In short, in numerical series that follow Benford’s Law, the probability of the number’s first digit is as follows:

Illustration: The Law of Anomalous Numbers, Frank Benford

Or, if like me you prefer it in graphical format:

Illustration: graphical representation of Benford’s Law

Of course, this is a simplified version, but I am sure you’ll get the logic.

Now, where it becomes interesting is that this pattern seems to apply regardless of the data set, even if it is more accurate as the size of the set increases. Benford had tested this model on 20 sets of data ranging from various topics such as surface areas of rivers, population, street addresses, molecular weights, etc. and it coincided every time.

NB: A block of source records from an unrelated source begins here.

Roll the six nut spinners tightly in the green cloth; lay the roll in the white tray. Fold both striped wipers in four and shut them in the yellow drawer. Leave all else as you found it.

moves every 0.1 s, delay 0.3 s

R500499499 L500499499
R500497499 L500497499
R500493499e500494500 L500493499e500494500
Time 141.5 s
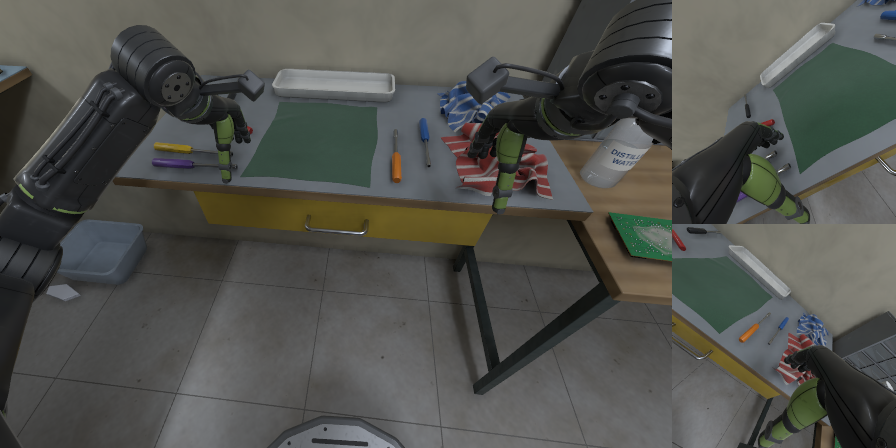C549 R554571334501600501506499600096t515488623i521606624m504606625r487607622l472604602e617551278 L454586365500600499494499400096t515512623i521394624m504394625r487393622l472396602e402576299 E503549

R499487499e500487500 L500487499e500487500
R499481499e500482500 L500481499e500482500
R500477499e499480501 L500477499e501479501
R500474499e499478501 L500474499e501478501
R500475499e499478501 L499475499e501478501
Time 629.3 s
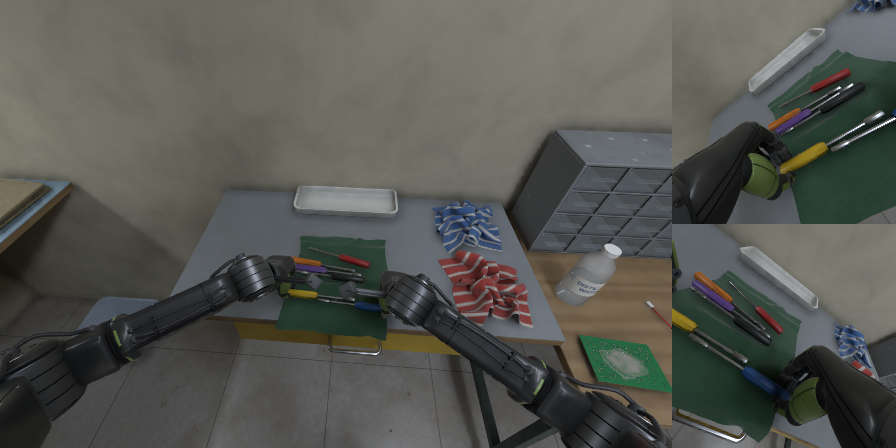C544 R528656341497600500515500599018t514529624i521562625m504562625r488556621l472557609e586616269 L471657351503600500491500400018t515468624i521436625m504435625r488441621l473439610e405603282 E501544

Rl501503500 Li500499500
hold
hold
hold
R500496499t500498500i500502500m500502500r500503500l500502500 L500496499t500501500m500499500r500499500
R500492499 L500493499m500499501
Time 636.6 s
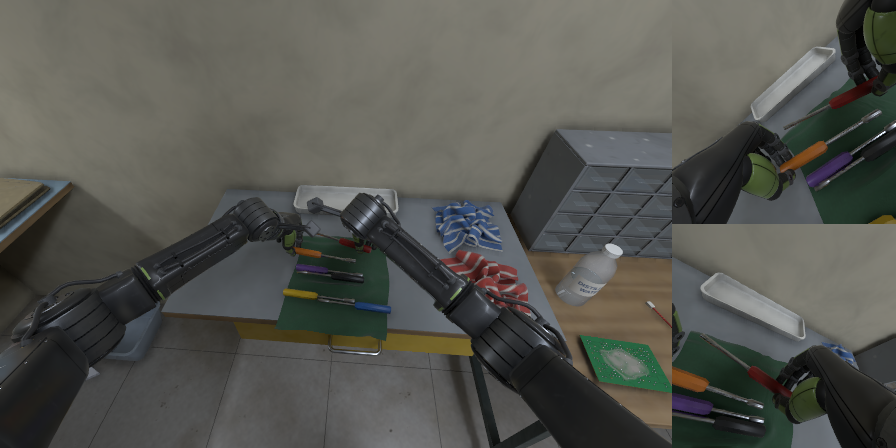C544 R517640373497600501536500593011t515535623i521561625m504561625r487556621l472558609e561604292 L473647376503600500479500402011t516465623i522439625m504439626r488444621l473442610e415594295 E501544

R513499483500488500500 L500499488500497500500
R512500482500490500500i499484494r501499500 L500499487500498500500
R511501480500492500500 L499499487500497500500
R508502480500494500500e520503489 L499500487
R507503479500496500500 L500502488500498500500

So I started thinking: could we apply this to Governance, Risk, and Compliance and if so, to what benefits?

## Fraud Investigation

Here, I am already way behind. Fraud Investigators have already been using this approach to identity potential anomalies when numbers reported deviated from what would be expected following Benford’s Law. And quite successfully in many cases so I will defer here to experts from the Association of Certified Fraud Examiners (ACFE) who have already published many articles and presentations on this topic.

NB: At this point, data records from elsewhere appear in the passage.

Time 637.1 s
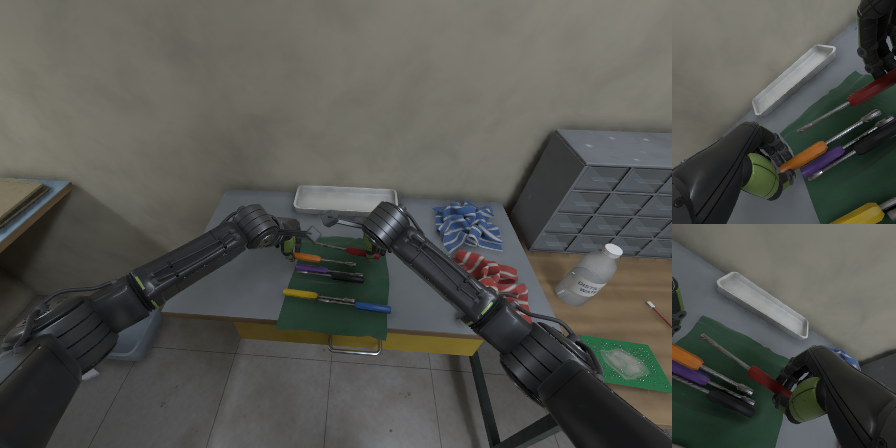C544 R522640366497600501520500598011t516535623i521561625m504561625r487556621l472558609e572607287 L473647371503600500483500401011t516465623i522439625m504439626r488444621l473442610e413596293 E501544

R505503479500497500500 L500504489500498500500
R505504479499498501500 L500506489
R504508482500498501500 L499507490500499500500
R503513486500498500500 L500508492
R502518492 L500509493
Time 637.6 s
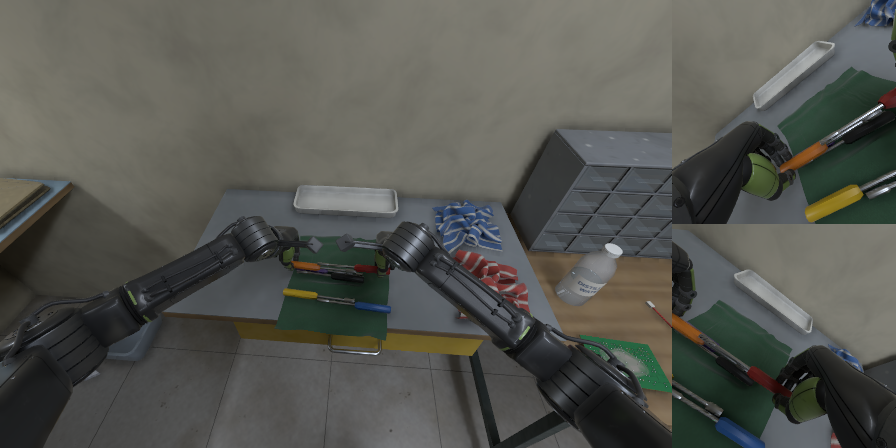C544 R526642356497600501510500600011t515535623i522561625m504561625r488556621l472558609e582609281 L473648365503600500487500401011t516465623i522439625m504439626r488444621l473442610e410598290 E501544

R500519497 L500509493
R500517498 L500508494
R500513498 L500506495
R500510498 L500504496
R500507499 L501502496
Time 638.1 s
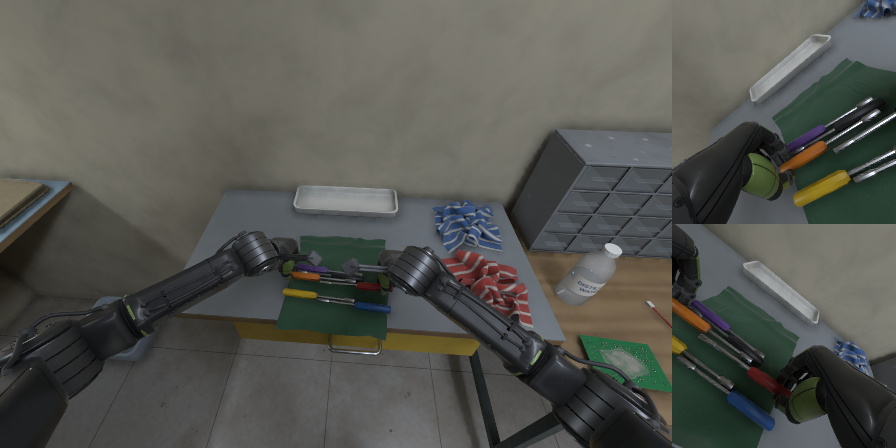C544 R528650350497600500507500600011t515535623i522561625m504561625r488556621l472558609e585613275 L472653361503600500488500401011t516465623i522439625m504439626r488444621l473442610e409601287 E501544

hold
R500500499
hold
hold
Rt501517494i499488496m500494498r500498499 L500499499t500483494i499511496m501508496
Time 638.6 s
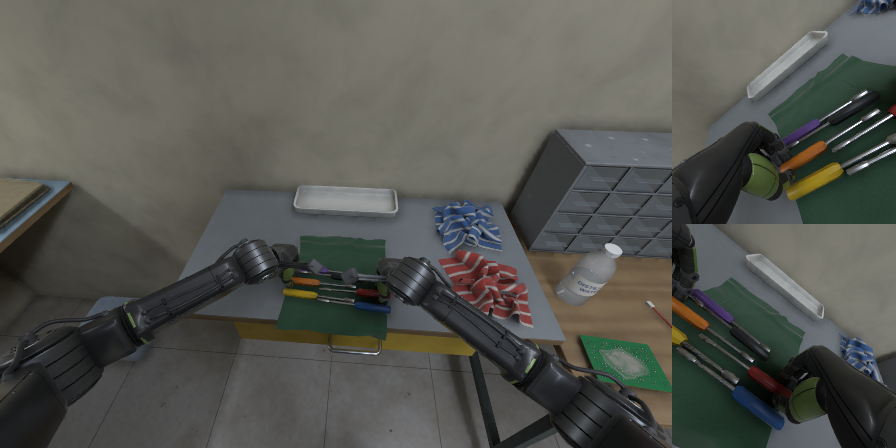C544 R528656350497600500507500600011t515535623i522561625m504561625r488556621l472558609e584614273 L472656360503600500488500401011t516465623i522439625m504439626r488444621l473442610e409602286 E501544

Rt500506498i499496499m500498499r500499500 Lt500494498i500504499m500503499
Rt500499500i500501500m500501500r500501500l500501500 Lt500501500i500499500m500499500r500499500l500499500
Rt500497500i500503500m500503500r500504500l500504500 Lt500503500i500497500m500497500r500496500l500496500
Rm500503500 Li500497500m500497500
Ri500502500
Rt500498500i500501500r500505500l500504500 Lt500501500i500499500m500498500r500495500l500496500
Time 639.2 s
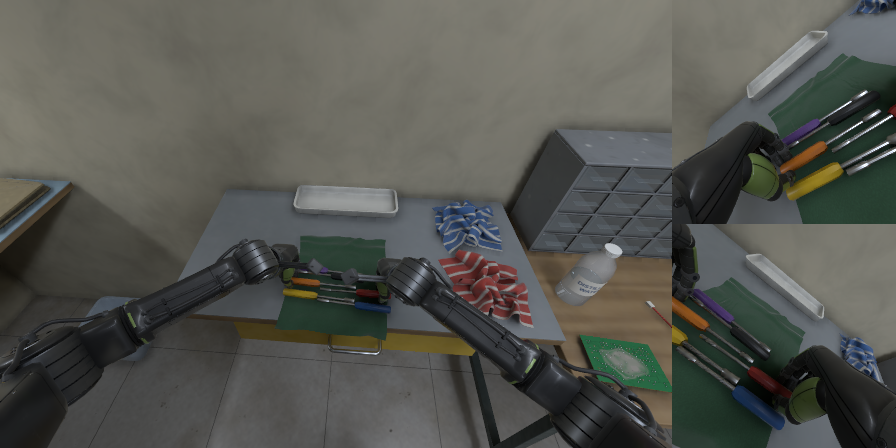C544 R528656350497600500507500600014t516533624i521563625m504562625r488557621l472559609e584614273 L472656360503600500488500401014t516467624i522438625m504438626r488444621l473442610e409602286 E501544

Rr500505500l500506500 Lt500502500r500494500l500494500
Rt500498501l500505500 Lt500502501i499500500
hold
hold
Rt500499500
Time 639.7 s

If you are a Fraud Investigator, this is definitely something worth considering when looking for the needle in the haystack!

## Loss Events

Most organizations keep a record of loss events, or incidents that could be associated to a financial exposure. And in some cases, they may want to understand whether the reporting is accurate and that no sets of incidents have been “omitted” or tampered with. Not necessarily to defraud the company for personal financial gain, but sometimes simply to show one’s business or department in a better light than it really is.

Acting as would an Auditor, a Compliance Officer or even a Regulator, I decided to apply Benford’s Law to a set of 21,066 anonymized loss events that are typically used in Operational Risk Management for Financial Institutions:

Illustration: 1st digit in financial loss event compared to Benford Law’s previsions

For this sizeable data set, the values follow Benford’s predictions quite closely. Acting as one of the profiles above, I would most certainly decide to review some of the losses reported by the 1st Line where the financial exposure has been assessed as starting with a “2”. Maybe just a coincidence, but this is definitely a signal worth investigating further.

## Compliance Fines

Talking about the regulator and financial institutions, could fines imposed to organizations in this industry also follow this distribution? To find out, I decide to test this on the Top Bank Fines in 2020 as per the report from Finbold.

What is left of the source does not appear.